Several studies have shed light on the role of caspase-8 in directly regulating the NLRP3 inflammasome, in addition to its ability to directly regulate IL-1β up-regulation and cleavage.^36,45 During LPS+ATP stimulation (canonical NLRP3 activation) or C. rodentium infection (noncanonical NLRP3 activation), caspase-8 is present in the NLRP3 inflammasome complex. In the inflammasome complex, caspase-8 promotes caspase-1 cleavage and IL-1β processing. Identification of the ability of caspase-8 to directly modulate the NLRP3 inflammasome reveals a previously unknown role for caspase-8, and these studies demonstrate how the apoptotic and inflammatory pathways are tightly linked and regulated by caspase-8.

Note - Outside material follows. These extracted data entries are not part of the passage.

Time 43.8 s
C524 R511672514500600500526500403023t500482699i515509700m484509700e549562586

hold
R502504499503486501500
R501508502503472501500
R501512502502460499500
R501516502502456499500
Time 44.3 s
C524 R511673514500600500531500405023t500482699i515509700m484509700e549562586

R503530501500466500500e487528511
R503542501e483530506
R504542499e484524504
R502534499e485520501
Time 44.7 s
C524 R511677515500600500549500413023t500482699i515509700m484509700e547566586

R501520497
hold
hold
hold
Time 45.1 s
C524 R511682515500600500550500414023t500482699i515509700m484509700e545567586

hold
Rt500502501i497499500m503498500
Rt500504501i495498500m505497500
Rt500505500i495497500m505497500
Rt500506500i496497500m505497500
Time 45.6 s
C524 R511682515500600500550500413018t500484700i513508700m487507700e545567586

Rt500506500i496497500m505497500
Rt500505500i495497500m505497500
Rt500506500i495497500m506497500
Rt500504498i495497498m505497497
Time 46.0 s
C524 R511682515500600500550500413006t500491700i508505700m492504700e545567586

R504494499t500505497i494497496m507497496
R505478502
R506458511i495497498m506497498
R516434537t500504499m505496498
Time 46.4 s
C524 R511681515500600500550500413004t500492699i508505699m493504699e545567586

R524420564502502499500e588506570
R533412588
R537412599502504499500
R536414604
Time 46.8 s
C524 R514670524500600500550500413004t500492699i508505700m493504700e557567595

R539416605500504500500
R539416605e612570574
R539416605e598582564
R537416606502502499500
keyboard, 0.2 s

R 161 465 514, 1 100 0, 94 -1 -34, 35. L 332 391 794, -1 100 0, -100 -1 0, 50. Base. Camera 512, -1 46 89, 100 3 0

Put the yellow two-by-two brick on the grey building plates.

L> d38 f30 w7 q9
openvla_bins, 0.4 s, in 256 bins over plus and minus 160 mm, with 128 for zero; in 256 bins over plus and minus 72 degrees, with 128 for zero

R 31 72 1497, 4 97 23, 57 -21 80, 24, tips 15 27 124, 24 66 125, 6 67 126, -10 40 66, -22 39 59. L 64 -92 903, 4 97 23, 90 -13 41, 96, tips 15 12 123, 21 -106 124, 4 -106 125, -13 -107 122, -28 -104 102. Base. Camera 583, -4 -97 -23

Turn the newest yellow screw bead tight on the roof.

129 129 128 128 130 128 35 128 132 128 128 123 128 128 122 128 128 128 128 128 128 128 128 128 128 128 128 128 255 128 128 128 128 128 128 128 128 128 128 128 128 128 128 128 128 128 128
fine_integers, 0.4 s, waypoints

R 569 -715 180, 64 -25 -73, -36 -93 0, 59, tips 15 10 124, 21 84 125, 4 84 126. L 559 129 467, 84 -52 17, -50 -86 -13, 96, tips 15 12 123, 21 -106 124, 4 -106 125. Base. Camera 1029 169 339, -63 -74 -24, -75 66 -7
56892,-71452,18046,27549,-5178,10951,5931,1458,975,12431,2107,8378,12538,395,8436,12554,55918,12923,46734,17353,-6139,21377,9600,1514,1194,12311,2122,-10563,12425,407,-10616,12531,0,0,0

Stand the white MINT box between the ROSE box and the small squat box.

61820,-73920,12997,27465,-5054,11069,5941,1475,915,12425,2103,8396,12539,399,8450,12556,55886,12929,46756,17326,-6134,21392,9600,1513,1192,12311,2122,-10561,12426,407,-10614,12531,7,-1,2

IL-1β is a pleiotropic cytokine, and deregulated IL-1β production has been linked with several autoinflammatory disorders.^77–80 Several diseases (eg, diabetes, gout, Alzheimer disease) and autoinflammatory disorders (eg, osteomyelitis and cryopyrin-associated periodic syndrome) result from uncontrolled IL-1β production. IL-1 receptor antagonist protein (IL-1ra) has been used to treat these inflammatory disorders, with great success.⁸¹ Recent studies, however, have shown nonredundant roles for IL-1α and IL-1β in contributing to disease outcomes,^31,82 and because both IL-1α and IL-1β signal through IL-1R, a more specific targeting of the IL-1 pathways is required. Specific ability to block caspase-8–mediated IL-1β can be expected to ensure the release of IL-1β (which might still be important for combating infection) through other pathways that do not require caspase-8. For instance, specific blockade caspase-8 will leave caspase-1 intact, which can process and release IL-1β and IL-1α, critical for fighting infections.

Conclusion

The role of caspase-8 apart from its function in apoptosis is only beginning to unfold. To date, most studies have examined the role of caspase-8 only in myeloid cells (specifically, macrophages and dendritic cells). Because caspase-8 can play such diverse roles and can engage multiple proteins depending on the stimuli present, it is conceivable that caspase-8 could have completely different functions depending on the cell types involved. Further studies and identification of novel pathways regulated by caspase-8 in regulating IL-1β production in various cell types will undoubtedly be important in the discovery of novel therapeutics to treat the related autoimmune and autoinflammatory diseases.